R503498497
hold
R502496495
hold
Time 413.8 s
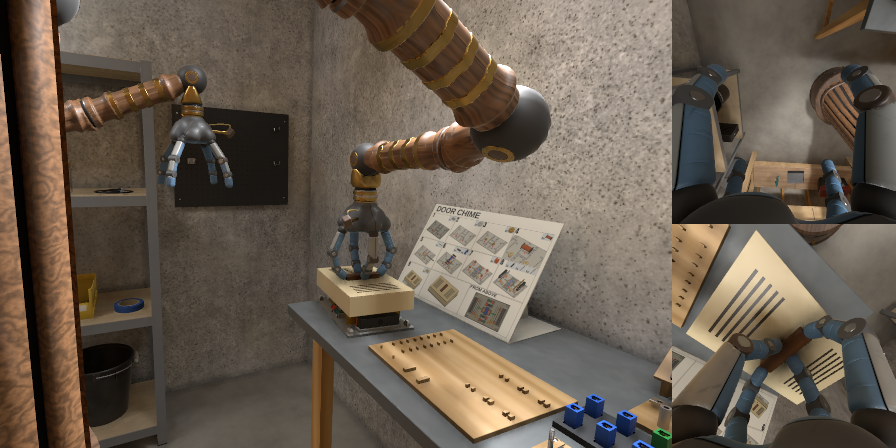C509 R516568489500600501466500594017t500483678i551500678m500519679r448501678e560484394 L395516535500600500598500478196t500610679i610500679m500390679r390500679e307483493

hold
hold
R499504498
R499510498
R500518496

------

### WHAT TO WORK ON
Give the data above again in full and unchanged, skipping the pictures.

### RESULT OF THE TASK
R503498497
hold
R502496495
hold
Time 413.8 s
C509 R516568489500600501466500594017t500483678i551500678m500519679r448501678e560484394 L395516535500600500598500478196t500610679i610500679m500390679r390500679e307483493

hold
hold
R499504498
R499510498
R500518496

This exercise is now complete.